Old Lyme Memorial Town Hall
Sympathetic additions and renovations to the historic 1920 Memorial Town Hall, including, on the south side, a new 100 seat meeting hall for town gatherings and, on the north side, additional town offices. Also included is a new elevator to provide complete handicapped accessibility to all portions of the complex, improved HVAC systems and expanded parking facilities.
This beautiful Colonial Revival house, designed in 1932 by New Haven architect, J. Frederick Kelly, is situated on a magnificent site on the Lieutenant River. The two story addition and interior renovations were designed as a “sympathetic addition” to this historic structure. The new construction contains a new Family Room and Master Bedroom suite, thereby bringing the interior uses up to date. The wall of first floor windows, including a large fanlight, takes advantage of the 180 degree river view and yet stays within the delicate scale of the original design.
Plumb Memorial Library
Exterior restorations repaired this handsome Richardsonian Romanesque structure, which was originally constructed c. 1895. The work on the building included extensive masonry and window repair, and was performed on behalf of the Town of Shelton.
This project consisted of a comprehensive survey and master planning study for the Sloane‐Stanley Museum and the Early American Cabin, assessing various aspects of the buildings including structure, mechanical systems, weather envelope, and public regulations applicable to the building. The Sloane‐Stanley Museum opened in 1968, showcasing the early American tool collector and artist Eric Sloane. The Early American Cabin was constructed in 1974 by Eric Sloane to illustrate the lifestyle of the early nineteenth century as portrayed in the diary of Noah Blake, which is on display in the museum.
Wilton Congregational Church
This project involves a three level 7,300 square foot historically sensitive addition to the existing church complex, containing offices, meeting rooms, handicapped restroom facilities, and a new elevator. Also included in the project was a major upgrade of the existing facilities, including a new sprinkler system, electrical/mechanical upgrades, a new commercial kitchen, a new elevator and other handicapped access renovations.
Henry Whitfield State Museum
This historically significant structure is both Connecticut’s oldest house and New England’s oldest stone house. It has been used as a State Historical Museum since 1899 and is currently owned by the Connecticut Historical Commission.
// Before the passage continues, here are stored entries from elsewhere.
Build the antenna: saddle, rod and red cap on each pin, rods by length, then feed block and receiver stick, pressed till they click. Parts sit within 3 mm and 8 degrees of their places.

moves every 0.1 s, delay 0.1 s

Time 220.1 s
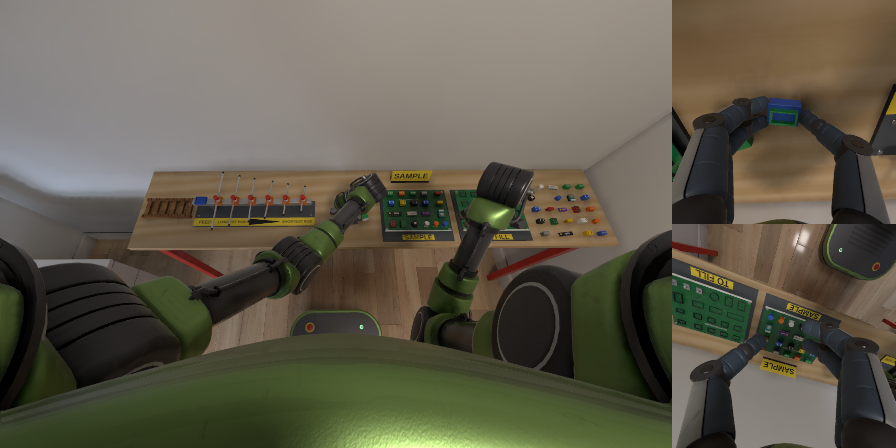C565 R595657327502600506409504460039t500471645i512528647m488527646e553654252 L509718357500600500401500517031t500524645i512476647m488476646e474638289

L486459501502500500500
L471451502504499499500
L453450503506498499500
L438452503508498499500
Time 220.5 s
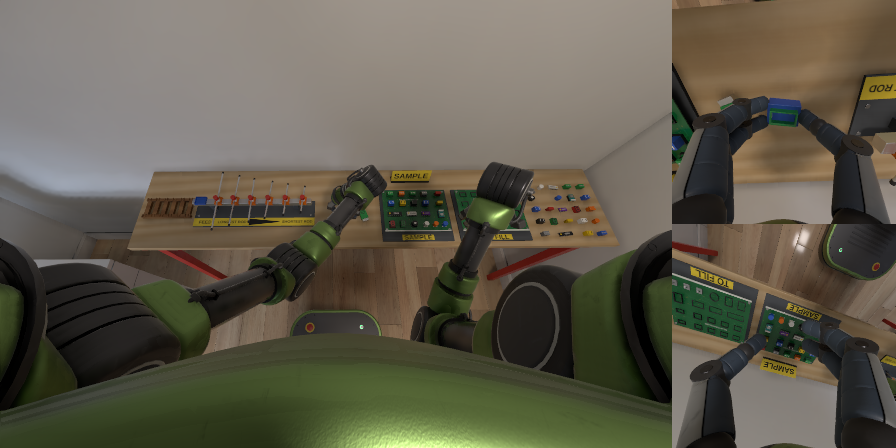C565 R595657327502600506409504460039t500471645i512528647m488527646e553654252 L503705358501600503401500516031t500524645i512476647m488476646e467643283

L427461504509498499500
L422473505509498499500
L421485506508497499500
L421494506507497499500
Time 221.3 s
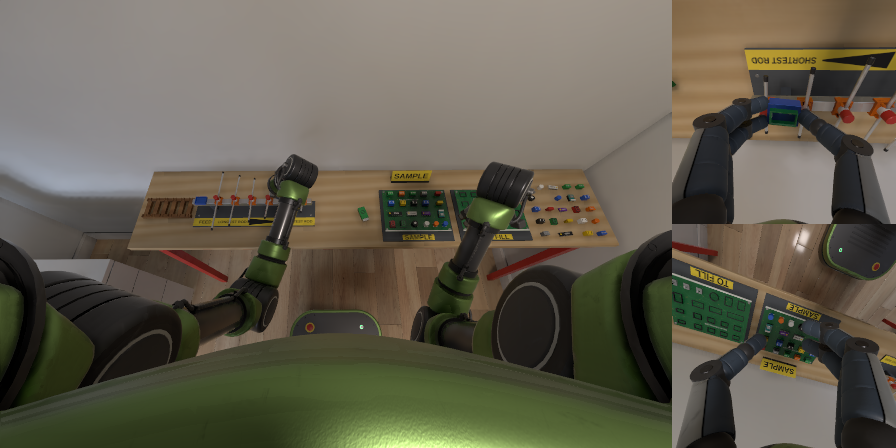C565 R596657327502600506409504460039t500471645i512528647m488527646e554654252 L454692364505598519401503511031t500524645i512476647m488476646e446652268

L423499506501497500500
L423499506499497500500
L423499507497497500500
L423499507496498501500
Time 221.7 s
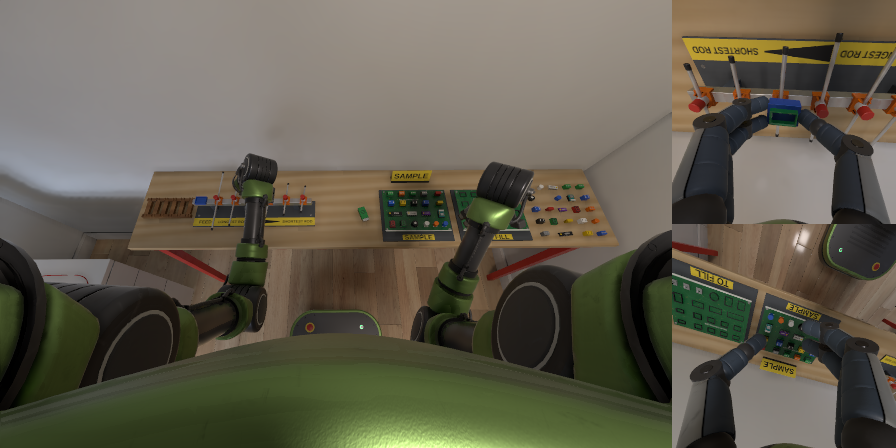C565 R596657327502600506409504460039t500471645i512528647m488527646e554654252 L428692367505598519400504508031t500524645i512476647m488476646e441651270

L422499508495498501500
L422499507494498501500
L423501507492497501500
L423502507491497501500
Our work included a comprehensive architectural, structural and mechanical/electrical survey and analysis, as well as master planning recommendations for the future.
Saugatuck Congregational Church
This c. 1830 church in Westport, CT was partially damaged in 2011 by fire. Our firm recently finished working on rebuilding and restoring the damaged areas to meet current code standards. Also included were new improvements such as the addition of a small chapel and welcoming area, as well as a raised attic level creating full height use throughout.